Decision Tree ML Project - Visual Guide

Decision Tree Machine Learning Project

Exploring Tree-Based Models with SHAP Interpretation on Bank Marketing Data

Project Process Overview

1

Data Exploration

Load UCI Bank Marketing dataset, analyse structure, visualise target distribution, and perform correlation analysis

2

Data Transformations

Encode categorical variables using label encoding. No standardisation needed for tree-based models

3

Model Comparison

Train and evaluate Decision Tree, Random Forest, AdaBoost, Gradient Boosting, and XGBoost models

4

Hyperparameter Tuning

Optimise Decision Tree using GridSearch with pre-pruning and post-pruning techniques

5

SHAP Interpretation

Use SHAP values to interpret model predictions and understand feature importance

Key Findings & Model Performance

Dataset Characteristics

Class Distribution: 88.6% : 11.4%
Imbalance Ratio: 0.13
Total Features: Multiple Numerical & Categorical

🏆 Best Performing Model

Model: Gradient Boosting
ROC-AUC: 0.9485
F1-Score (Class 1): 0.60

Hyperparameter Tuning Impact

Baseline DT ROC-AUC: 0.738
Tuned DT ROC-AUC: 0.921
Improvement: +24.8%

ROC-AUC Model Comparison

Gradient Boosting
0.9485
XGBoost
0.9200
Random Forest
0.9100
Tuned Decision Tree
0.9210
AdaBoost
0.8800
Baseline DT
0.7380

SHAP Analysis: Feature Importance & Impact

Understanding which features drive model predictions and their directional impact

📞 Duration (Most Important)
Call duration shows strongest positive correlation with subscription success. Longer conversations significantly increase conversion likelihood.
📊 Employment Variation Rate
Economic indicator with strong predictive power. Higher rates typically correlate with lower subscription rates, indicating economic sensitivity.
👥 Number Employed
Labour market indicator affecting customer behaviour. Higher employment numbers generally reduce subscription likelihood.
📧 Campaign Contacts
Number of contacts during campaign shows moderate influence. Too many contacts can decrease conversion rates.
👤 Customer Age
Age demographics influence subscription patterns, with certain age groups showing higher conversion rates.
📅 Previous Contact Days
Time since last contact affects receptiveness. Optimal timing windows exist for follow-up communications.

Business Implications & Strategic Recommendations

🎯 Call Quality Over Quantity
Focus on extending meaningful conversations rather than increasing call volume. Train agents to engage customers in longer, value-driven discussions.
📈 Economic Timing Strategy
Monitor employment indicators to time campaigns optimally. Launch intensive campaigns during favourable economic conditions.
👥 Demographic Targeting
Develop age-specific marketing strategies based on conversion patterns identified through model analysis.
📞 Contact Optimisation
Implement contact frequency caps and develop optimal timing algorithms to avoid customer fatigue whilst maximising engagement.
🤖 Model Implementation
Deploy Gradient Boosting model for real-time customer scoring to prioritise high-potential leads and personalise approaches.
📊 Continuous Monitoring
Establish model performance monitoring with regular retraining cycles to maintain prediction accuracy as market conditions evolve.

Project Conclusions

Key Success Metrics: Achieved 94.85% ROC-AUC with Gradient Boosting, representing excellent discriminative performance for imbalanced marketing data. Hyperparameter tuning improved baseline Decision Tree by 24.8%.
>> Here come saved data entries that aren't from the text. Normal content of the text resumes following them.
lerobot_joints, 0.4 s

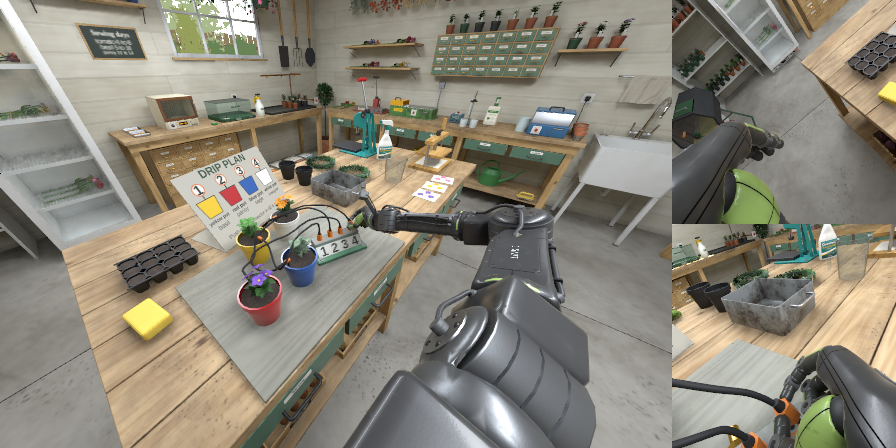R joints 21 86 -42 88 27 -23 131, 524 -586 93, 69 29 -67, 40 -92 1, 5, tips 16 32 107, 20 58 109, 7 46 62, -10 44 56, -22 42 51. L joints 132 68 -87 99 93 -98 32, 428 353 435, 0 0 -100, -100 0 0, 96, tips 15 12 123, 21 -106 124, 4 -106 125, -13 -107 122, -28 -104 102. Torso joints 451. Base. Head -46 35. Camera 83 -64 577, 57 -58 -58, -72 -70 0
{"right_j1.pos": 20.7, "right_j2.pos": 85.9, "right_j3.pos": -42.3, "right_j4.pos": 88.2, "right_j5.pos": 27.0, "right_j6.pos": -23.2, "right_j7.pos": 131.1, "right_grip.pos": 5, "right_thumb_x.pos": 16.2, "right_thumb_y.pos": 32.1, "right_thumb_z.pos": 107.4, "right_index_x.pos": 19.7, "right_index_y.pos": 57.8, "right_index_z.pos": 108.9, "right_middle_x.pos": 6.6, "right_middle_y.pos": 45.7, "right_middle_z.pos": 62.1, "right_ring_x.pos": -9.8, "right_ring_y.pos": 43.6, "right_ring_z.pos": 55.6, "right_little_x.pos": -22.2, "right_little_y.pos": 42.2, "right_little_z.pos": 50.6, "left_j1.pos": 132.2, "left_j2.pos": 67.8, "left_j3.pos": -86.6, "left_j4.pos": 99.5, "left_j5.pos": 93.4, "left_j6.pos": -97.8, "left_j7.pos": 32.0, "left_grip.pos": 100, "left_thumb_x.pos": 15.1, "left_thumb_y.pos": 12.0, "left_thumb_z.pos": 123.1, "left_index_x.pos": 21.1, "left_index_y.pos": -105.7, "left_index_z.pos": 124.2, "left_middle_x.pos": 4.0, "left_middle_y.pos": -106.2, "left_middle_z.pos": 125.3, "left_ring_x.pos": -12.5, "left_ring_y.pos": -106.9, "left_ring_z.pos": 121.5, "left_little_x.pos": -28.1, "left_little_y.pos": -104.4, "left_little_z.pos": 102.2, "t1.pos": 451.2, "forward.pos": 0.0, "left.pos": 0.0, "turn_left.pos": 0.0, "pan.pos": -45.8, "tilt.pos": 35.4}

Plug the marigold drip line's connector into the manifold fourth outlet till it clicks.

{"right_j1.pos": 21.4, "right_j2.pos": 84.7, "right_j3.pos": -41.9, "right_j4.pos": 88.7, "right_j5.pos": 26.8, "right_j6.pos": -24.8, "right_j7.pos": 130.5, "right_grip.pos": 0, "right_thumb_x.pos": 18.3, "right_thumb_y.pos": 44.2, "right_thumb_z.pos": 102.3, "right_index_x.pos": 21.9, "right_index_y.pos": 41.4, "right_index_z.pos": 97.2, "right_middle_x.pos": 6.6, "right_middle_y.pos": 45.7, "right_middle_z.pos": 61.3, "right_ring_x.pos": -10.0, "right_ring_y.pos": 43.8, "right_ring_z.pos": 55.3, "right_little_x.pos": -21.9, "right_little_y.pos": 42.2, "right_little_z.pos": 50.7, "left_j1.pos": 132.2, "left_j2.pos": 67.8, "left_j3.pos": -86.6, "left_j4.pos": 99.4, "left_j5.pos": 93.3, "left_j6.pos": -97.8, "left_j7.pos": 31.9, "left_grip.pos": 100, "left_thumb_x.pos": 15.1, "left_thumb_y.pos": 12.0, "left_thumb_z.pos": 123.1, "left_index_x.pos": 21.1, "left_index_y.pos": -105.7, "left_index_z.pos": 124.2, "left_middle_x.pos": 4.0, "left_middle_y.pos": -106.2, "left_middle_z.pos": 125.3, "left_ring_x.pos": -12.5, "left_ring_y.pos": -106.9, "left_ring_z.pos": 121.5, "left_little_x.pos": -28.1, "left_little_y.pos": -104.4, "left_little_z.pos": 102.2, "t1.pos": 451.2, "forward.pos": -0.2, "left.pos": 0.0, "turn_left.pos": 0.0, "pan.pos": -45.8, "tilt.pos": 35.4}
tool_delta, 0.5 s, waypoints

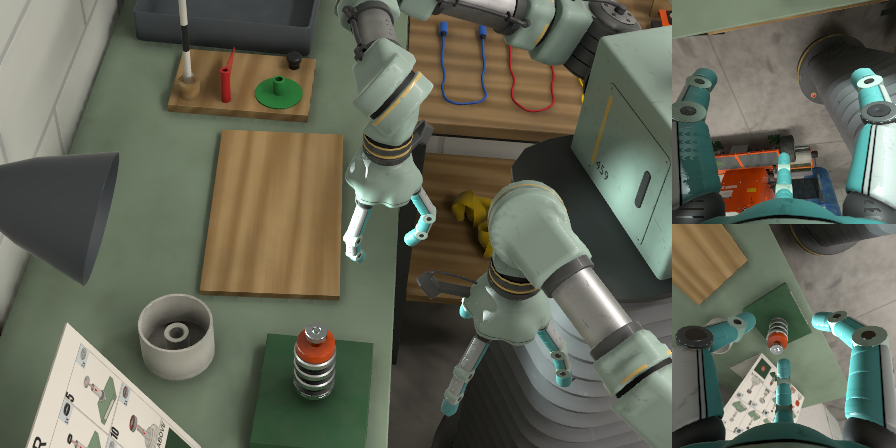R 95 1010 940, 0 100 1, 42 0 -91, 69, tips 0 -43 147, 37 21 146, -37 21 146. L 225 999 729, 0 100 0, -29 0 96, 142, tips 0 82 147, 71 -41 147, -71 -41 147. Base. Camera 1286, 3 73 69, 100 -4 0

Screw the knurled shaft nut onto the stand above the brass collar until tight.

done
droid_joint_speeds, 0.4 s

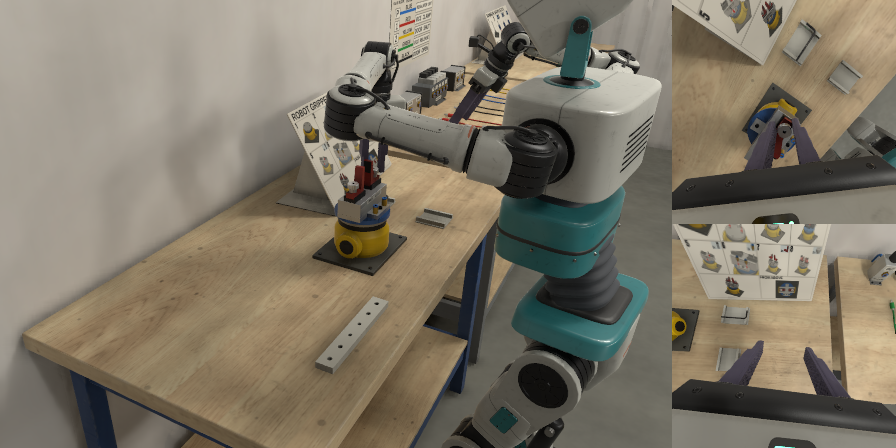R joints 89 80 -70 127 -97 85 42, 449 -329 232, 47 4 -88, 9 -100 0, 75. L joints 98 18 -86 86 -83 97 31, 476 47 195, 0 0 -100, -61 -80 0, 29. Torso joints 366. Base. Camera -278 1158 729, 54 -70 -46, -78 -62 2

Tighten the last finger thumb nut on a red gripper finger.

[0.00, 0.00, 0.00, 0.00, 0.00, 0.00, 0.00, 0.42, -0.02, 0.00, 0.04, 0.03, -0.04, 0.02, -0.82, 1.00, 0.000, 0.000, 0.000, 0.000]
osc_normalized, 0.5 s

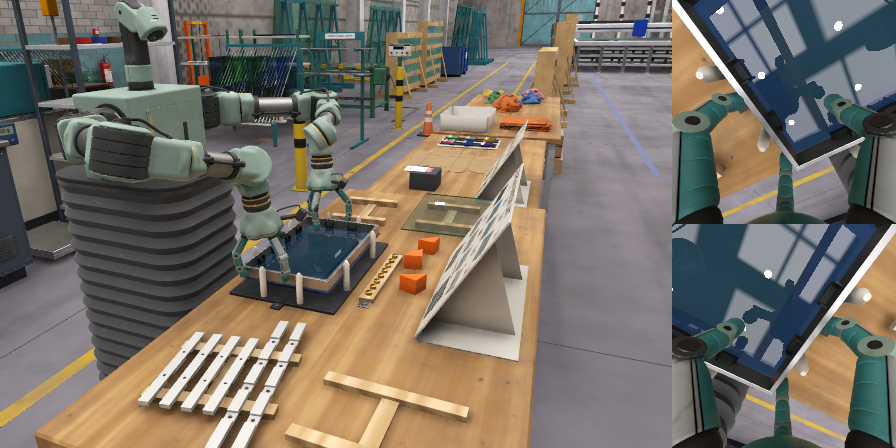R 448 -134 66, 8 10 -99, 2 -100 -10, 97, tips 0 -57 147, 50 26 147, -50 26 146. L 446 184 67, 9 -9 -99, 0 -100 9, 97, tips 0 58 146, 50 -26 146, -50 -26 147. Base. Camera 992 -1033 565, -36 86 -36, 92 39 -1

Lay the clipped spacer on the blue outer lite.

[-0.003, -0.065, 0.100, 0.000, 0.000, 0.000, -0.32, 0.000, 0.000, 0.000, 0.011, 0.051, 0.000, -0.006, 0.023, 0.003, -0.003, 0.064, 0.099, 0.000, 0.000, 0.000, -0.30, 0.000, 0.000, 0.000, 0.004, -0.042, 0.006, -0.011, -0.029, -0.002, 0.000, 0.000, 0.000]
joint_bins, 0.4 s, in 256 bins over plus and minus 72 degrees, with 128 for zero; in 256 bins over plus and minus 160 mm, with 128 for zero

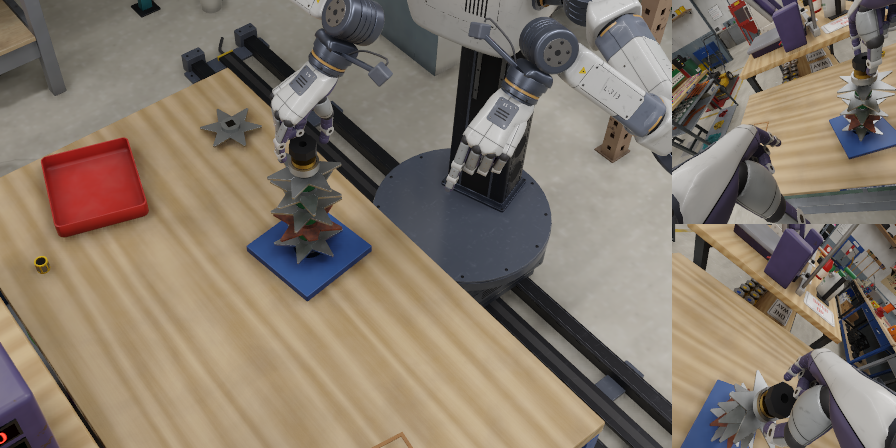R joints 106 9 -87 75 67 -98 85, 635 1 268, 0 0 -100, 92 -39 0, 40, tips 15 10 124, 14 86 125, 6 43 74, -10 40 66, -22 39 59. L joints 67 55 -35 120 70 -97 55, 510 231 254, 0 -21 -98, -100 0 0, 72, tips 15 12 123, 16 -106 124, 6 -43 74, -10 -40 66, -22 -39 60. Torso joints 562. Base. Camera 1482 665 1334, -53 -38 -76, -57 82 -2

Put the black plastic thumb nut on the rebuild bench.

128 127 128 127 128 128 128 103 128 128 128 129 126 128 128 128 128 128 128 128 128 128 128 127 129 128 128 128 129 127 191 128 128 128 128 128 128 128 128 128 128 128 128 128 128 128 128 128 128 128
Technical Achievements: Successfully implemented comprehensive machine learning pipeline with proper handling of class imbalance, feature encoding, and model interpretation. SHAP analysis revealed actionable insights about customer behaviour patterns.

Business Value: The model provides clear direction for marketing strategy optimisation, with call duration and economic indicators as primary conversion drivers. Implementation of these insights could significantly improve campaign effectiveness and ROI.

Next Steps: Deploy the Gradient Boosting model in production environment, implement A/B testing framework for validation, and establish monitoring systems for model drift detection and performance tracking.